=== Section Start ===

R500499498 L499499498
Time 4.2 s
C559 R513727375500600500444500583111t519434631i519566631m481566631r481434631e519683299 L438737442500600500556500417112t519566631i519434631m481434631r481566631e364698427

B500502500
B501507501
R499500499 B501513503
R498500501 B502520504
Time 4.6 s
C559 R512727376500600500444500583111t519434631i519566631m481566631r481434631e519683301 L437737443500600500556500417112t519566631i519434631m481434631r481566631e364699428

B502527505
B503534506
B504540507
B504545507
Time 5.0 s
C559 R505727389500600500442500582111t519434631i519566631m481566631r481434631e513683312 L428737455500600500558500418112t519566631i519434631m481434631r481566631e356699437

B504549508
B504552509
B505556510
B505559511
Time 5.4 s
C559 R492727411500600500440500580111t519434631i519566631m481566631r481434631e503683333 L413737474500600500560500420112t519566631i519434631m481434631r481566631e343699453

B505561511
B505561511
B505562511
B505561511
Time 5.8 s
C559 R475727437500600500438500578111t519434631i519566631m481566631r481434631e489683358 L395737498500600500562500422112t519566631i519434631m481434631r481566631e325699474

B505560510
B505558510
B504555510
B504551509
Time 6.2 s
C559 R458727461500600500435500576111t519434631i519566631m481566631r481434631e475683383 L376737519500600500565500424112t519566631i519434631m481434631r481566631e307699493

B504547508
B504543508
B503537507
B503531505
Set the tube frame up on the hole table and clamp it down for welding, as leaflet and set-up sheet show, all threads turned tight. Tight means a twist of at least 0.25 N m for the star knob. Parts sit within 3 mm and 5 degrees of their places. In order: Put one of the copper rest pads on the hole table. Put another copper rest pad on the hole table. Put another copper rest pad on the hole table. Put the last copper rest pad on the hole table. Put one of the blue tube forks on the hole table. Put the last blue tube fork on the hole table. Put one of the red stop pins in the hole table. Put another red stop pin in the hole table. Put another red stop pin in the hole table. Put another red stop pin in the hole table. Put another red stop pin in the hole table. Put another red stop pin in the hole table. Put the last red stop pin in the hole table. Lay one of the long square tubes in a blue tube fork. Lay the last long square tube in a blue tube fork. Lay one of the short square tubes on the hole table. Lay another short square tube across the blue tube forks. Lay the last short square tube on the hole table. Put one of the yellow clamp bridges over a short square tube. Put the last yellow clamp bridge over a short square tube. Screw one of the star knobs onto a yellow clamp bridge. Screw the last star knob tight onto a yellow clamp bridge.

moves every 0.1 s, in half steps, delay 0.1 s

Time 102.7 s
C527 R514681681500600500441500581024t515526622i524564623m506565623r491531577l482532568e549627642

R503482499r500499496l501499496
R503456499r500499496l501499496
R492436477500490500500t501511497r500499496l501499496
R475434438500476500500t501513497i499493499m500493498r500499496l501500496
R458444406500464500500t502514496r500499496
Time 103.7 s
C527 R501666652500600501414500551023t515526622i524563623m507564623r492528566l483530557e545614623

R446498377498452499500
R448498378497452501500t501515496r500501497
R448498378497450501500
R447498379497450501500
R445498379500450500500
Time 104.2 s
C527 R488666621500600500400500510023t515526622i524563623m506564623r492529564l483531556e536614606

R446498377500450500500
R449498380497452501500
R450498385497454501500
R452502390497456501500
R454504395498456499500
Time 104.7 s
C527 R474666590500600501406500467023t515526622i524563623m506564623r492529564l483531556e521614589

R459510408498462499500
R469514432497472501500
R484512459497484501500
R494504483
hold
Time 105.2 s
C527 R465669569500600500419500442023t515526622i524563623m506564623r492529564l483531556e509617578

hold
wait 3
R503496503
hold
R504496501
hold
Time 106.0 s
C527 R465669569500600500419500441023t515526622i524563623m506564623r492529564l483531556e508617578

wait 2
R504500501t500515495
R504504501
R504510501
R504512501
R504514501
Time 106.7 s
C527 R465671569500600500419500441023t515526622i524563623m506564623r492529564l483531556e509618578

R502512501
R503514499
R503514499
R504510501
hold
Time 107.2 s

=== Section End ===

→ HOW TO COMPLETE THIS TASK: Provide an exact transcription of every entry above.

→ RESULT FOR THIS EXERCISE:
R500499498 L499499498
Time 4.2 s
C559 R513727375500600500444500583111t519434631i519566631m481566631r481434631e519683299 L438737442500600500556500417112t519566631i519434631m481434631r481566631e364698427

B500502500
B501507501
R499500499 B501513503
R498500501 B502520504
Time 4.6 s
C559 R512727376500600500444500583111t519434631i519566631m481566631r481434631e519683301 L437737443500600500556500417112t519566631i519434631m481434631r481566631e364699428

B502527505
B503534506
B504540507
B504545507
Time 5.0 s
C559 R505727389500600500442500582111t519434631i519566631m481566631r481434631e513683312 L428737455500600500558500418112t519566631i519434631m481434631r481566631e356699437

B504549508
B504552509
B505556510
B505559511
Time 5.4 s
C559 R492727411500600500440500580111t519434631i519566631m481566631r481434631e503683333 L413737474500600500560500420112t519566631i519434631m481434631r481566631e343699453

B505561511
B505561511
B505562511
B505561511
Time 5.8 s
C559 R475727437500600500438500578111t519434631i519566631m481566631r481434631e489683358 L395737498500600500562500422112t519566631i519434631m481434631r481566631e325699474

B505560510
B505558510
B504555510
B504551509
Time 6.2 s
C559 R458727461500600500435500576111t519434631i519566631m481566631r481434631e475683383 L376737519500600500565500424112t519566631i519434631m481434631r481566631e307699493

B504547508
B504543508
B503537507
B503531505
Set the tube frame up on the hole table and clamp it down for welding, as leaflet and set-up sheet show, all threads turned tight. Tight means a twist of at least 0.25 N m for the star knob. Parts sit within 3 mm and 5 degrees of their places. In order: Put one of the copper rest pads on the hole table. Put another copper rest pad on the hole table. Put another copper rest pad on the hole table. Put the last copper rest pad on the hole table. Put one of the blue tube forks on the hole table. Put the last blue tube fork on the hole table. Put one of the red stop pins in the hole table. Put another red stop pin in the hole table. Put another red stop pin in the hole table. Put another red stop pin in the hole table. Put another red stop pin in the hole table. Put another red stop pin in the hole table. Put the last red stop pin in the hole table. Lay one of the long square tubes in a blue tube fork. Lay the last long square tube in a blue tube fork. Lay one of the short square tubes on the hole table. Lay another short square tube across the blue tube forks. Lay the last short square tube on the hole table. Put one of the yellow clamp bridges over a short square tube. Put the last yellow clamp bridge over a short square tube. Screw one of the star knobs onto a yellow clamp bridge. Screw the last star knob tight onto a yellow clamp bridge.

moves every 0.1 s, in half steps, delay 0.1 s

Time 102.7 s
C527 R514681681500600500441500581024t515526622i524564623m506565623r491531577l482532568e549627642

R503482499r500499496l501499496
R503456499r500499496l501499496
R492436477500490500500t501511497r500499496l501499496
R475434438500476500500t501513497i499493499m500493498r500499496l501500496
R458444406500464500500t502514496r500499496
Time 103.7 s
C527 R501666652500600501414500551023t515526622i524563623m507564623r492528566l483530557e545614623

R446498377498452499500
R448498378497452501500t501515496r500501497
R448498378497450501500
R447498379497450501500
R445498379500450500500
Time 104.2 s
C527 R488666621500600500400500510023t515526622i524563623m506564623r492529564l483531556e536614606

R446498377500450500500
R449498380497452501500
R450498385497454501500
R452502390497456501500
R454504395498456499500
Time 104.7 s
C527 R474666590500600501406500467023t515526622i524563623m506564623r492529564l483531556e521614589

R459510408498462499500
R469514432497472501500
R484512459497484501500
R494504483
hold
Time 105.2 s
C527 R465669569500600500419500442023t515526622i524563623m506564623r492529564l483531556e509617578

hold
wait 3
R503496503
hold
R504496501
hold
Time 106.0 s
C527 R465669569500600500419500441023t515526622i524563623m506564623r492529564l483531556e508617578

wait 2
R504500501t500515495
R504504501
R504510501
R504512501
R504514501
Time 106.7 s
C527 R465671569500600500419500441023t515526622i524563623m506564623r492529564l483531556e509618578

R502512501
R503514499
R503514499
R504510501
hold
Time 107.2 s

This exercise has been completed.